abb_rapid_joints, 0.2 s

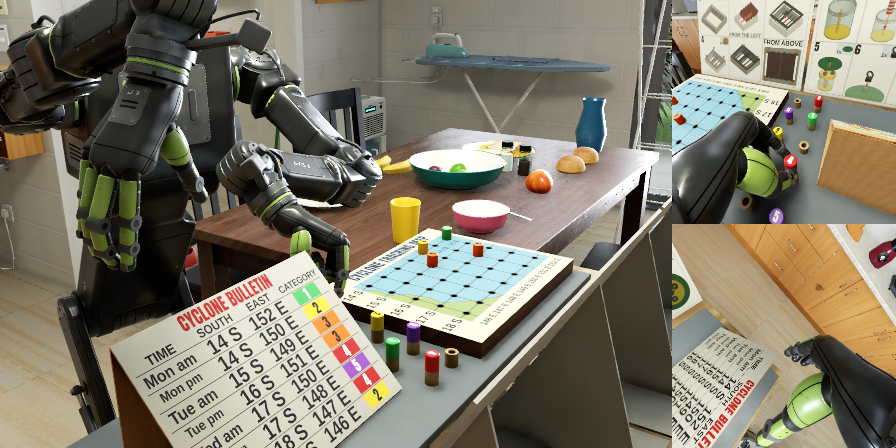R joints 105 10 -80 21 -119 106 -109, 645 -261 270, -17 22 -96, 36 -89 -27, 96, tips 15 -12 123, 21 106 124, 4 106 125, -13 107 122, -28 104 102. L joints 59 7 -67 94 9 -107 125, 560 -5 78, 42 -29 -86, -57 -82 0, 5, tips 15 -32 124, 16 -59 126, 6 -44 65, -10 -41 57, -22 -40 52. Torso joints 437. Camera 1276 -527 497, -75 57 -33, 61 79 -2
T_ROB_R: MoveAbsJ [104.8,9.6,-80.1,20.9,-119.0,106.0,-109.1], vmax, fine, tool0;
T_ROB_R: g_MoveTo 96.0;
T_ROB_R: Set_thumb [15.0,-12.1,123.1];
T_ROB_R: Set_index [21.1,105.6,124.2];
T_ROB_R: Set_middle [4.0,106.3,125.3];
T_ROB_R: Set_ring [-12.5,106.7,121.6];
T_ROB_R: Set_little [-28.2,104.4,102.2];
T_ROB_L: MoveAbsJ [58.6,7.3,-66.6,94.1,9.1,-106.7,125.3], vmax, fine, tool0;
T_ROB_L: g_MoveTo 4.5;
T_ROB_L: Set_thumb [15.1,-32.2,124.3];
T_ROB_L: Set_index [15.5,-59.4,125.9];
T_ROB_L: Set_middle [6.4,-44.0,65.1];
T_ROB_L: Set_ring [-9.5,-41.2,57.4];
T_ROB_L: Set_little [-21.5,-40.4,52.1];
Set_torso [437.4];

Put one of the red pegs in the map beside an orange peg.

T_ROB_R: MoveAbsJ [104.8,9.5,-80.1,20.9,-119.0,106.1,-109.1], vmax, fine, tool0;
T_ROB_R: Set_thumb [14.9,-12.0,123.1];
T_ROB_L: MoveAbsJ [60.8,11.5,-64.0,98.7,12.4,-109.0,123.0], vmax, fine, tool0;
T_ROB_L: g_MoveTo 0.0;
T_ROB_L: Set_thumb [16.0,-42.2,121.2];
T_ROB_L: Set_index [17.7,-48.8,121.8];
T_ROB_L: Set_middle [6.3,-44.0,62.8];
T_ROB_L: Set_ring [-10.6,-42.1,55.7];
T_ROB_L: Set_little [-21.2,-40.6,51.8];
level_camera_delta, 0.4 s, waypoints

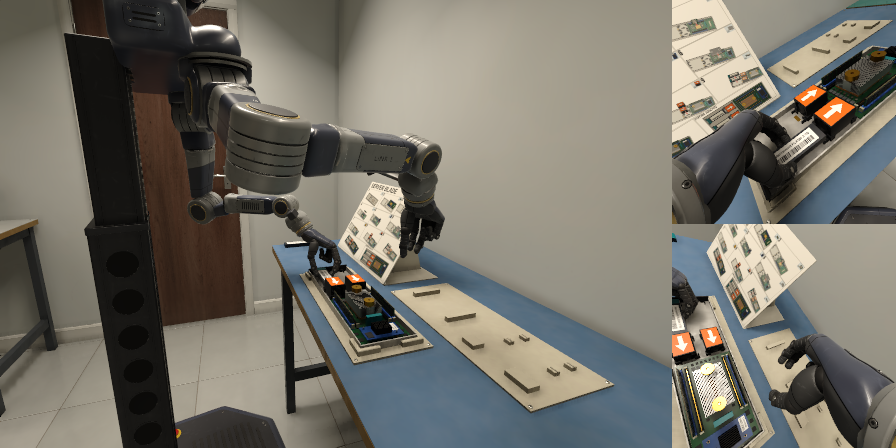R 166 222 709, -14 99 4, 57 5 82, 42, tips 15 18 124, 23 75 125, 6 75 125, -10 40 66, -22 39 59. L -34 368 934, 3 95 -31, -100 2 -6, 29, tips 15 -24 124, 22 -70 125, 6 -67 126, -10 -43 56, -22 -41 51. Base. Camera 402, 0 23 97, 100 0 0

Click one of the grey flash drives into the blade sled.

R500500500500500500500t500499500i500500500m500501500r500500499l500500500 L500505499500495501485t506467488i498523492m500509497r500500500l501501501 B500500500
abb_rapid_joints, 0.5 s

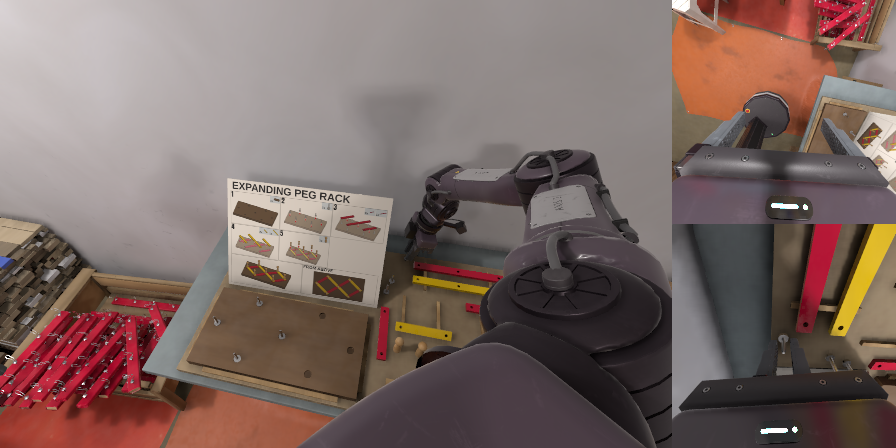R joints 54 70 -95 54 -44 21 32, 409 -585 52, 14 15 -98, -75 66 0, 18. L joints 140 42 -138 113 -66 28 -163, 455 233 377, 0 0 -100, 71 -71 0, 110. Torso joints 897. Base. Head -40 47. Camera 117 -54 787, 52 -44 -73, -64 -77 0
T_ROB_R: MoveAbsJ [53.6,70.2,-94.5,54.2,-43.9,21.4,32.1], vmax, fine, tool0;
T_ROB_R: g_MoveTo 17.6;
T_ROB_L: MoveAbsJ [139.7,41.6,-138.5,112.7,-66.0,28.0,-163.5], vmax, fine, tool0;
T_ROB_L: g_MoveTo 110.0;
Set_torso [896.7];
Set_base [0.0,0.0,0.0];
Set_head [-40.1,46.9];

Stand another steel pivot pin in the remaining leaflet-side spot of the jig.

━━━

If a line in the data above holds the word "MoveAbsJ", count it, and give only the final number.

6